By completing the above steps, you apply the GRPO algorithm to train models on complex reasoning chains.

4: Visual evaluation on the test set#

Once your model finishes training and is registered as a fine-tuned model in the LLM Mesh, you can easily evaluate its new reasoning capabilities! This can done in code, but using Prompt recipes works just as well.

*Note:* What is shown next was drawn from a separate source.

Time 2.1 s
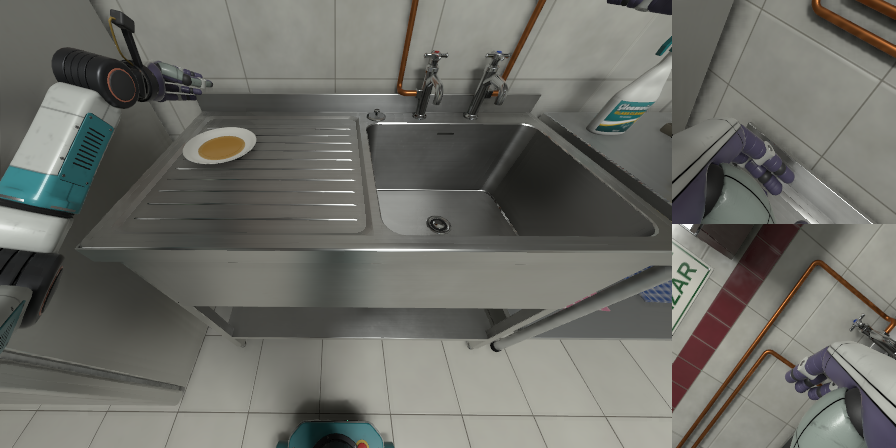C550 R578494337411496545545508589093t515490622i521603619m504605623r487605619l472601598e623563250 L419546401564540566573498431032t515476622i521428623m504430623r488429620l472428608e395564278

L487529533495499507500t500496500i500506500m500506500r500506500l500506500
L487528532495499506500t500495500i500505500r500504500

Because we safely held out gsm8k_test from the training process, we can use it to objectively compare performance:

Create a Prompt recipe using your base model (e.g., Qwen 2.5 1.5B) on the gsm8k_test dataset.
Create a second Prompt recipe using your new rlvr_aligned_model on the same gsm8k_test dataset.

By comparing the outputs side-by-side, you should clearly see how the aligned model now actively “thinks” through the math problems step-by-step and strictly outputs its final answer in the correct XML format, vastly improving its accuracy.